Gençlerin babalarına yönelik sordukları, “sen ne yaptın ve neredeydin” sorusu o halde ’68 hareketinde önemli bir rol oynadı.

• Elbette, hattâ bu gençlik hareketi ortaya çıkmadan da çok önemli bir rol oynadı. Bunu ben kendi hayatımdan da biliyorum. Okullardaki eğitim sırasında en çok uğraştığımız konulardan birisiydi bu. Yahudi Soykırımı nedeniyle, 1962 yılında İsrail’de görülen Eichmann davası, Frankfurt Auschwitz davası gibi duruşmalar büyük tartışmalara yol açmıştı. Entellektüel çevrelerin ötesinde, okullarda en çok konuşulan konulardan birisiydi bu. Örneğin üniversitelerde, 1964-65 yıllarında, “kahverengi üniversite ve kahverengi profösörler” üzerine, yani Nazilerle işbirliği yapan kişi ve kurumlar üzerine seminer dizileri yapılıyordu. Bu nedenle, Almanya’daki gençlik hareketini diğer ülkelerden ayıran ana özellik, hareketin, Nazi geçmişleri nedeniyle ailelere karşı yönelmiş olmasıydı.

Özellikle anti-emperyalizmin çok öne çıktığı bu nedenle Nazi geçmişi ile hesaplaşmanın yeteri kadar yapılamadığını ileri sürenler var.

• Kesinlikle doğru değil bu. Elbette bu düşünceyi savunanların var olduğunu biliyorum. ’68 üzerine yapılan bazı çalışmalarda, sorun sadece sosyolojik bir kuşak çatışması olarak ele alınıyor ve Nazi geçmişle hesaplaşma tamamıyla dışlanıyor. Oysa, Hareketin en önemli halkalarından birisi, “Olağanüstü Hal Kanununa” karşı olmasıydı. Buradaki ana tema, faşist tehlikenin engellenmesiydi.
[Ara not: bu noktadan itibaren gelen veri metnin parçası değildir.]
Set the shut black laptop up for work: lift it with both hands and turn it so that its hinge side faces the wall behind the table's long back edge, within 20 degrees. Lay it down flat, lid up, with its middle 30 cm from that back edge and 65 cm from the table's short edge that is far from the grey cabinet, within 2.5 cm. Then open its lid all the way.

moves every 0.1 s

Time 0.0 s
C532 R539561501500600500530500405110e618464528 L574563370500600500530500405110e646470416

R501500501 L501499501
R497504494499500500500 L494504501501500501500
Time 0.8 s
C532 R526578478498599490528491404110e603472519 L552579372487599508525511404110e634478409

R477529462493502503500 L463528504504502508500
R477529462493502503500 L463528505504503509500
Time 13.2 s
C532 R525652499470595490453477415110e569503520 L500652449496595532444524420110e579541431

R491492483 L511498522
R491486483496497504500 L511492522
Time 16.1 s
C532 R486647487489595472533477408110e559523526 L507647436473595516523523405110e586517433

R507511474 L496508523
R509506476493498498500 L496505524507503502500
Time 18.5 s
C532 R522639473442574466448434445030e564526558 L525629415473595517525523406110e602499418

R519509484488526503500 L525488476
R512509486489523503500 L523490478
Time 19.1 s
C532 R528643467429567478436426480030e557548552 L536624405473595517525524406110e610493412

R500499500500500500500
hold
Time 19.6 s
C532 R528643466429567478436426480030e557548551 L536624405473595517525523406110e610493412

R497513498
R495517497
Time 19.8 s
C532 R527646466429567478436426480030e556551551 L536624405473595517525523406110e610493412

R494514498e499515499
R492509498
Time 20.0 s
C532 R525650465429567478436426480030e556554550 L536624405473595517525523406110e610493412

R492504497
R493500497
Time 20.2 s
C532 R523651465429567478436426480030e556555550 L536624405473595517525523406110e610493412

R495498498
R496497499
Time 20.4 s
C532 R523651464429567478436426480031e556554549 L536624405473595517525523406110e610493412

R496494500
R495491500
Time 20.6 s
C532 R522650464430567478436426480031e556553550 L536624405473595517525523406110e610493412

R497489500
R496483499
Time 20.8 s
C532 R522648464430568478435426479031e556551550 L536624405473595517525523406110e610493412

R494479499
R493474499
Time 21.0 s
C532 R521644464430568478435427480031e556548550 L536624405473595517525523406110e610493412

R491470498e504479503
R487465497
Öte yandan, hareketin Nazi geçmişine karşı tavır alması boyutunu unutursanız, RAF’ın (Kızıl Ordu Fraksiyonu) kuruluşunu anlayamazsınız. Eleştirel teorinin hareket içinde bu denli etkin olması ancak bu bağlam içinde mümkün olmuştur. Gençlik Hareketinin kendisine teorik önder olarak seçtikleri insanların hepsi, geri göç etmiş Yahudilerdi. Bunlar, birincisi, soykırımdan kaçarak hayatlarını kurtaran, ayakta kalmış insanlar olarak görülüyorlardı; ikincisi, hepsi başka bir tarzını temsil ediyor olsalar da Nazi döneminde tabulaştırılmış ve yasaklanmış olan Marksizmi savunuyorlardı.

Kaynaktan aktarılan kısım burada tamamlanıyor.